H2 product from methane pyrolysis was developed by Exxon in the 1950s. Companies such as Monolith are well advanced at commercial plant scale. As of 2021 were already at TRL9. Hazer reports they are at TRL6/7. UGS is at TRL5/6.
Herein a snapshot of various companies commercializing methane pyrolysis technology;
BASF, Ekona, Hazer Group, Hycamite, Susteon, Monloth, NuIonic, HiiROC, Nanoplazz, Spark, MAAT Energy, KIT TNO, CZero, Shell, PARC, Thiozen, ETCH, Syzygy, New Wave Hydrogen.

Yes. The United States and Europe already have framework in place that supports the implementation of various low carbon hydrogen production methods, including methane pyrolysis, and do not focus only on water electrolysis.

The U.S. National Clean Hydrogen Strategy and Roadmap released June 2023 (attachment included), supports the adoption of technologies based on their emissions, well to gate (<4 kg CO2/kg H2) and within process (<2 kg CO2/kg H2) as opposed to specific technologies. It recognizes there are many paths that can be taken to create clean hydrogen. Clean hydrogen is defined by the emissions and if meets the criteria is considered "clean".

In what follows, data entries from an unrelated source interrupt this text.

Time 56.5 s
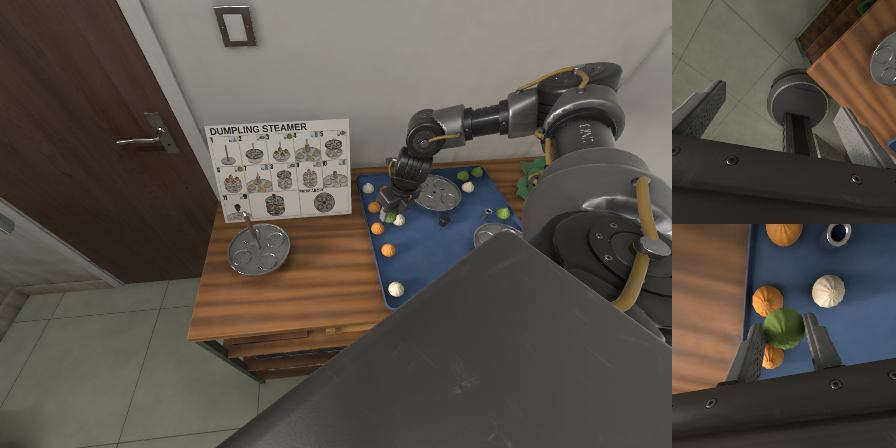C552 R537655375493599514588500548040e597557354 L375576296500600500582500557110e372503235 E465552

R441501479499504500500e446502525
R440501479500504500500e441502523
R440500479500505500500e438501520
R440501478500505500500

In Europe TUV have implemented a hydrogen certification scheme, TÜV Rheinland Standard H2.21. Refer their website. https://www.tuv.com/landingpage/en/hydrogen-technology/main-navigation/certification-%E2%80%9Cgreen-hydrogen%E2%80%9D/
The product carbon footprint is calculated according to;
ISO 14067:2018 Greenhouse gases, Carbon footprint of products, Requirements and guidelines for quantification
ISO 14040:2006 Environmental management, Life cycle assessment, Principles and framework
ISO 14044:2006, Environmental management, Life cycle assessment, Requirements and guidelines

TUV H2.21 states "Low Carbon Hydrogen addresses all hydrogen production routes and therefore enables all technologies and processes to be subjected to certification. The reduction target must be at least 70% of the Comparator Value (94 g CO2-eq/MJ)...Turquoise Hydrogen: Low Carbon Hydrogen is produced by methane pyrolysis and the resulting elemental carbon can be permanently fixed."

Yes. The clean hydrogen produced by methane pyrolysis is an ideal drop in replacement input for existing fertilizer and ammonia production and nickel production plants. Furthermore, the green steel industry requires extremely large volumes of clean hydrogen for which could be served by methane pyrolysis. The "clean" solid carbon produced can be an input for various manufacturing processes including batteries etc.

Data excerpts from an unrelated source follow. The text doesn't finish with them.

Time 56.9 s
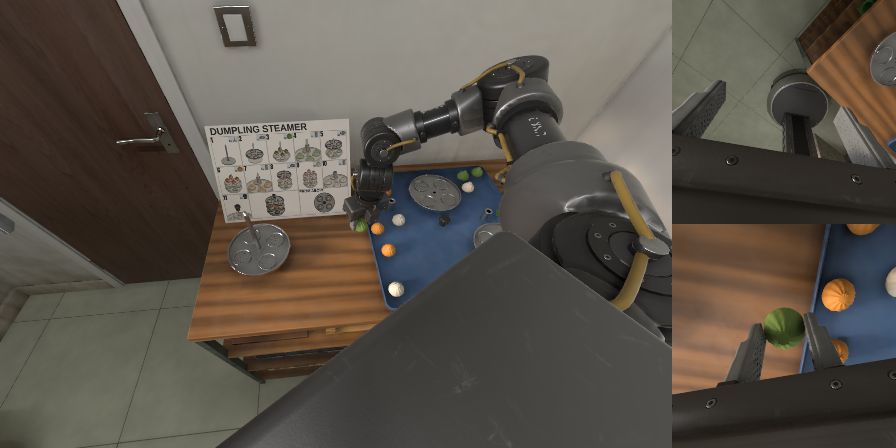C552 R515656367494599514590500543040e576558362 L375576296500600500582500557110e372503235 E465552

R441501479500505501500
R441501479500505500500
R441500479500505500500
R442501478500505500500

Currently industrial hydrogen is produced via SMR and generates large volumes of CO2. The time taken to implement CO2 capture, post combustion, and storage solutions will take time. The cost of water electrolysis is too high for industry to absorb, and the time required for those costs to reduce is uncertain. Methane pyrolysis is ready to deploy with lower risk and competitively priced, supporting Australia and its industries to meet its commitment to cut carbon emissions by 43% by 2030 and to achieve net zero by 2050.